Jodie herself could have arranged to have the pictures taken.

It would be retaliation. Revenge. Evening the score. Payback. My turn, Sterling. See? Here's the proof.

He'd had a short-lived affair with a woman in the office, after their rescue last November. It had lasted six weeks. She was gone now-Jodie had made him fire her. He said he'd drifted because of their near-death experience, and it was nothing as ordinary as a midlife crisis, nothing as tawdry as sex on the side. She claimed to believe him, to have forgiven him. More lies? More deception?

He spotted her down on the trail, circling toward him, moving fast, not hurrying but determined. She was hatless, and the wind caught the ends of her hair. He wondered what she would do if he jumped. He could time it just right and smash onto the rocks at her feet, let her screams of horror be what he heard last as he died.

She could cry buckets at his funeral and get herself a boy toy, play the rich widow, spend all her poor dead husband's money.
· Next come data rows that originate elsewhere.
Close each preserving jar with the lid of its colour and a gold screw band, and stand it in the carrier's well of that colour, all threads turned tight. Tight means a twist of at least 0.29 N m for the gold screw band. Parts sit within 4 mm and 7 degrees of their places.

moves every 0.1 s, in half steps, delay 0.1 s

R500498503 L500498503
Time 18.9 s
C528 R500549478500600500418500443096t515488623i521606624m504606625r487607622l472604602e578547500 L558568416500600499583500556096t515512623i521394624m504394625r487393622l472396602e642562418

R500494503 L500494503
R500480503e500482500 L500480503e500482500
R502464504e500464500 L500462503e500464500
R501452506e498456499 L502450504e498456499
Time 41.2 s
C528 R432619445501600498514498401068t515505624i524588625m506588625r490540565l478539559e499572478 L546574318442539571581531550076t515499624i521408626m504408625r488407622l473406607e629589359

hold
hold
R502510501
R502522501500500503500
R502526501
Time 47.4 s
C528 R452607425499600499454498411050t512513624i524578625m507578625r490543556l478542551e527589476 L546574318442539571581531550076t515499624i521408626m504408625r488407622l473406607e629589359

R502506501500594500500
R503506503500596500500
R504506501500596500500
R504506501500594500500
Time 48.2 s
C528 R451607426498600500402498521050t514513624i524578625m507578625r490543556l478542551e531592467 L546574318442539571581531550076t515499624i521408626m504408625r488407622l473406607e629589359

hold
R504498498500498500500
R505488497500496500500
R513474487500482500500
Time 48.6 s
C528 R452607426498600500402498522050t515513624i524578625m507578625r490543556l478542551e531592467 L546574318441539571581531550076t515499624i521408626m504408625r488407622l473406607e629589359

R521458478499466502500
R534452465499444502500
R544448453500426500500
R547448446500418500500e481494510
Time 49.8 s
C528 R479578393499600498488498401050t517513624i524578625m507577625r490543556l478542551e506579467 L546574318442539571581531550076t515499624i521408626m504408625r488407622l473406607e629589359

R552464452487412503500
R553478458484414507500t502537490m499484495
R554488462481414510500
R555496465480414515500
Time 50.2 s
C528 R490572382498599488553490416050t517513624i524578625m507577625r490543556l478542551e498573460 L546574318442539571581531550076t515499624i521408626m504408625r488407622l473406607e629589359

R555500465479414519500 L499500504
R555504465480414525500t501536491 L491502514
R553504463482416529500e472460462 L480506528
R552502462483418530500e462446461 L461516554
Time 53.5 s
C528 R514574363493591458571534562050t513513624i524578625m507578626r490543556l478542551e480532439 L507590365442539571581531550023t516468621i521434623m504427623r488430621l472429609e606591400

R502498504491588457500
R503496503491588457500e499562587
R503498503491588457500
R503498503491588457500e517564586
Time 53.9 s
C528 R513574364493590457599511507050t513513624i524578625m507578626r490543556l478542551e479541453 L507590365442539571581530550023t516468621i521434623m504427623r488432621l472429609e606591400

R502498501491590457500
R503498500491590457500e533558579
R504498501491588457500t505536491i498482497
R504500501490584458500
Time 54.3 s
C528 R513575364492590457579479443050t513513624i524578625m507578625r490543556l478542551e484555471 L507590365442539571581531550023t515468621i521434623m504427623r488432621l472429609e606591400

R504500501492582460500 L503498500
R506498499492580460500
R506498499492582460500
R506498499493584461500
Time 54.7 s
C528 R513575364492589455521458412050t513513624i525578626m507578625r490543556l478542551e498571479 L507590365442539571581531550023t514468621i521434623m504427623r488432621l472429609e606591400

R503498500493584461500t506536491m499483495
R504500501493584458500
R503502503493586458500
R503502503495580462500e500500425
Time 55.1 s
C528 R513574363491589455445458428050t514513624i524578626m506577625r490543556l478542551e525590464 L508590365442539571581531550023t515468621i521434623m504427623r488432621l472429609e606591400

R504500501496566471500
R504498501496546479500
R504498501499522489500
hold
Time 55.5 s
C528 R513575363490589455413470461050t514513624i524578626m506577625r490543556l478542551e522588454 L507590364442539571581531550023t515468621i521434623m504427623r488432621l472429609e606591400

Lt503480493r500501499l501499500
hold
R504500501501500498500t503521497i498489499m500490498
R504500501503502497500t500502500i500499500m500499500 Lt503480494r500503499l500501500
But she had plenty of her own-she came from a well-heeled family, far better off than his own had been. He'd been so proud when he married her.

He wondered if he'd ever come close to understanding her.

She joined him on his rounded section of rock. "May I?"

"There you go, Jodie. You do what you want, then ask if it's all right."

"I'm sorry," she whispered, although her tone and expression didn't change. She had it all under control, he thought. She stood next to him, squinting out at the mountains, panting slightly from exertion. "Gorgeous, isn't it?"

"I can't focus on the scenery. I keep seeing you-"

"Don't. Don't do it to yourself, Sterling. That's what I did when it was you and your bimbo, and it does no good."

He wondered if he could get away with pushing her. Probably not. Learn your wife screwed a man minutes before he was murdered, that there are pictures-then, oops, she dies in an accident on Cold Ridge. Nobody'd believe it.

"It was like it was happening to someone else." She spoke quietly, staring out at the mountains. She had on her parka and carried water in a hip pack, marginally better prepared than he was for the conditions. "I felt as if I was floating on the ceiling, looking down at myself, at this woman I knew but didn't know. I was horrified, a little fascinated. And frightened because I knew what a risk she-what a risk I was taking."